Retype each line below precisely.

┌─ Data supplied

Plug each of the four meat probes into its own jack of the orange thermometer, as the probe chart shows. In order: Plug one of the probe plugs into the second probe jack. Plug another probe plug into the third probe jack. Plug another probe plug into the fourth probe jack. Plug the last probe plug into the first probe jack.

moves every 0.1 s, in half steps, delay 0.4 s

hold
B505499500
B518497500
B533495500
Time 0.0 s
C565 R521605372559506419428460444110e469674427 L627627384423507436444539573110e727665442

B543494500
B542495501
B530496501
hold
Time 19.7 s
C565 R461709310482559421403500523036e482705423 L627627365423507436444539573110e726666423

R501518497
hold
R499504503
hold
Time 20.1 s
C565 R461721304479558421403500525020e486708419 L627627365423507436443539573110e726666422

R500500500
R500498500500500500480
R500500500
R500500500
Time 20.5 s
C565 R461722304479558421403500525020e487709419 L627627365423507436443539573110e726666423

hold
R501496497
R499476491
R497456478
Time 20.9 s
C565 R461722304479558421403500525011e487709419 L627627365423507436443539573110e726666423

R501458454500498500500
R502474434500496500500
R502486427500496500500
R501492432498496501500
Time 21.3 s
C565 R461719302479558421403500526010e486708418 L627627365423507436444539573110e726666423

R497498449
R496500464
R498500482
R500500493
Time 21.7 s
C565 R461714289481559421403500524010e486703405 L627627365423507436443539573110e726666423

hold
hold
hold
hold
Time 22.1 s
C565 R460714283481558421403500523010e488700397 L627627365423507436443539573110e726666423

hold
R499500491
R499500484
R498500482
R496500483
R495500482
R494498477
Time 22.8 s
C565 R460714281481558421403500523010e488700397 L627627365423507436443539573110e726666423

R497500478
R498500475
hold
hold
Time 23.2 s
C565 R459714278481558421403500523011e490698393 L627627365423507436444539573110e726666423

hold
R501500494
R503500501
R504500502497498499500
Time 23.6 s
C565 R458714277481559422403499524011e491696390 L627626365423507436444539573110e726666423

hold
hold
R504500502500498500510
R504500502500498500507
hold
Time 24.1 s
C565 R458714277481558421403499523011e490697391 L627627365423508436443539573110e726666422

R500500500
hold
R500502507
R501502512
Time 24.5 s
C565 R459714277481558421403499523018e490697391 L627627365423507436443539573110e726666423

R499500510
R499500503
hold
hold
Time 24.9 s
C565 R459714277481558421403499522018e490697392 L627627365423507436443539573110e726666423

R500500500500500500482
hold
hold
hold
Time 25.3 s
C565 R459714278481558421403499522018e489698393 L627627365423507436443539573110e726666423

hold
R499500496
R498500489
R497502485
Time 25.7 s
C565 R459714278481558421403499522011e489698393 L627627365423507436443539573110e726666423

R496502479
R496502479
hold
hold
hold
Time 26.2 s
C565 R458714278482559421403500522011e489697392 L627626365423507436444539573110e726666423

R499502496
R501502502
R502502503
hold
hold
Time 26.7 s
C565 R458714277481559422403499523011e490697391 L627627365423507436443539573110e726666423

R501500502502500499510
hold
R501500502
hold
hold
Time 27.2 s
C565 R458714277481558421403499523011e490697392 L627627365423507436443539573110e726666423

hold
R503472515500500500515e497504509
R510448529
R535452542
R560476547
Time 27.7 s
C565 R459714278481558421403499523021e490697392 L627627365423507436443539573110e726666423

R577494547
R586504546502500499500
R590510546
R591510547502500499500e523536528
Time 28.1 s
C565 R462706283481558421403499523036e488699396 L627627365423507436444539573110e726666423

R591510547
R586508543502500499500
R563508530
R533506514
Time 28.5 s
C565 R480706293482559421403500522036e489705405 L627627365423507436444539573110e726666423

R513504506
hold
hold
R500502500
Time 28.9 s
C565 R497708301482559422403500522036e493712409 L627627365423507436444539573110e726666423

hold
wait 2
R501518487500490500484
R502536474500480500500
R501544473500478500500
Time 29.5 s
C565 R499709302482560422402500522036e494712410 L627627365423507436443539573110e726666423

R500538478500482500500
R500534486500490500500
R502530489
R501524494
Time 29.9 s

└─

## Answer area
Plug each of the four meat probes into its own jack of the orange thermometer, as the probe chart shows. In order: Plug one of the probe plugs into the second probe jack. Plug another probe plug into the third probe jack. Plug another probe plug into the fourth probe jack. Plug the last probe plug into the first probe jack.

moves every 0.1 s, in half steps, delay 0.4 s

hold
B505499500
B518497500
B533495500
Time 0.0 s
C565 R521605372559506419428460444110e469674427 L627627384423507436444539573110e727665442

B543494500
B542495501
B530496501
hold
Time 19.7 s
C565 R461709310482559421403500523036e482705423 L627627365423507436444539573110e726666423

R501518497
hold
R499504503
hold
Time 20.1 s
C565 R461721304479558421403500525020e486708419 L627627365423507436443539573110e726666422

R500500500
R500498500500500500480
R500500500
R500500500
Time 20.5 s
C565 R461722304479558421403500525020e487709419 L627627365423507436443539573110e726666423

hold
R501496497
R499476491
R497456478
Time 20.9 s
C565 R461722304479558421403500525011e487709419 L627627365423507436443539573110e726666423

R501458454500498500500
R502474434500496500500
R502486427500496500500
R501492432498496501500
Time 21.3 s
C565 R461719302479558421403500526010e486708418 L627627365423507436444539573110e726666423

R497498449
R496500464
R498500482
R500500493
Time 21.7 s
C565 R461714289481559421403500524010e486703405 L627627365423507436443539573110e726666423

hold
hold
hold
hold
Time 22.1 s
C565 R460714283481558421403500523010e488700397 L627627365423507436443539573110e726666423

hold
R499500491
R499500484
R498500482
R496500483
R495500482
R494498477
Time 22.8 s
C565 R460714281481558421403500523010e488700397 L627627365423507436443539573110e726666423

R497500478
R498500475
hold
hold
Time 23.2 s
C565 R459714278481558421403500523011e490698393 L627627365423507436444539573110e726666423

hold
R501500494
R503500501
R504500502497498499500
Time 23.6 s
C565 R458714277481559422403499524011e491696390 L627626365423507436444539573110e726666423

hold
hold
R504500502500498500510
R504500502500498500507
hold
Time 24.1 s
C565 R458714277481558421403499523011e490697391 L627627365423508436443539573110e726666422

R500500500
hold
R500502507
R501502512
Time 24.5 s
C565 R459714277481558421403499523018e490697391 L627627365423507436443539573110e726666423

R499500510
R499500503
hold
hold
Time 24.9 s
C565 R459714277481558421403499522018e490697392 L627627365423507436443539573110e726666423

R500500500500500500482
hold
hold
hold
Time 25.3 s
C565 R459714278481558421403499522018e489698393 L627627365423507436443539573110e726666423

hold
R499500496
R498500489
R497502485
Time 25.7 s
C565 R459714278481558421403499522011e489698393 L627627365423507436443539573110e726666423

R496502479
R496502479
hold
hold
hold
Time 26.2 s
C565 R458714278482559421403500522011e489697392 L627626365423507436444539573110e726666423

R499502496
R501502502
R502502503
hold
hold
Time 26.7 s
C565 R458714277481559422403499523011e490697391 L627627365423507436443539573110e726666423

R501500502502500499510
hold
R501500502
hold
hold
Time 27.2 s
C565 R458714277481558421403499523011e490697392 L627627365423507436443539573110e726666423

hold
R503472515500500500515e497504509
R510448529
R535452542
R560476547
Time 27.7 s
C565 R459714278481558421403499523021e490697392 L627627365423507436443539573110e726666423

R577494547
R586504546502500499500
R590510546
R591510547502500499500e523536528
Time 28.1 s
C565 R462706283481558421403499523036e488699396 L627627365423507436444539573110e726666423

R591510547
R586508543502500499500
R563508530
R533506514
Time 28.5 s
C565 R480706293482559421403500522036e489705405 L627627365423507436444539573110e726666423

R513504506
hold
hold
R500502500
Time 28.9 s
C565 R497708301482559422403500522036e493712409 L627627365423507436444539573110e726666423

hold
wait 2
R501518487500490500484
R502536474500480500500
R501544473500478500500
Time 29.5 s
C565 R499709302482560422402500522036e494712410 L627627365423507436443539573110e726666423

R500538478500482500500
R500534486500490500500
R502530489
R501524494
Time 29.9 s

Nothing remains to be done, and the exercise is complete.